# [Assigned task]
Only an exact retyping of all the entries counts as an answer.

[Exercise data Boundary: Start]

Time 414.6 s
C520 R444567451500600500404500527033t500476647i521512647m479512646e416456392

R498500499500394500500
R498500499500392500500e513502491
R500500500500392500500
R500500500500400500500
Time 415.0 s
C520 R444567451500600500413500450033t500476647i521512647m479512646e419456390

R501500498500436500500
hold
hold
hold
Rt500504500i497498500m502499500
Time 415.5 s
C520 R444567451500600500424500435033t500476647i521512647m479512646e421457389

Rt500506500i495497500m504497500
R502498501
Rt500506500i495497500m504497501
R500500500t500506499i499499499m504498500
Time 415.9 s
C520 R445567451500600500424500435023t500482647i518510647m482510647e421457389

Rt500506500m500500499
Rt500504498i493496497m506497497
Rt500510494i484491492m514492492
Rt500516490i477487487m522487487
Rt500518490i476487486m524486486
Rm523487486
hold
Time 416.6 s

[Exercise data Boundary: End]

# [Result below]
Time 414.6 s
C520 R444567451500600500404500527033t500476647i521512647m479512646e416456392

R498500499500394500500
R498500499500392500500e513502491
R500500500500392500500
R500500500500400500500
Time 415.0 s
C520 R444567451500600500413500450033t500476647i521512647m479512646e419456390

R501500498500436500500
hold
hold
hold
Rt500504500i497498500m502499500
Time 415.5 s
C520 R444567451500600500424500435033t500476647i521512647m479512646e421457389

Rt500506500i495497500m504497500
R502498501
Rt500506500i495497500m504497501
R500500500t500506499i499499499m504498500
Time 415.9 s
C520 R445567451500600500424500435023t500482647i518510647m482510647e421457389

Rt500506500m500500499
Rt500504498i493496497m506497497
Rt500510494i484491492m514492492
Rt500516490i477487487m522487487
Rt500518490i476487486m524486486
Rm523487486
hold
Time 416.6 s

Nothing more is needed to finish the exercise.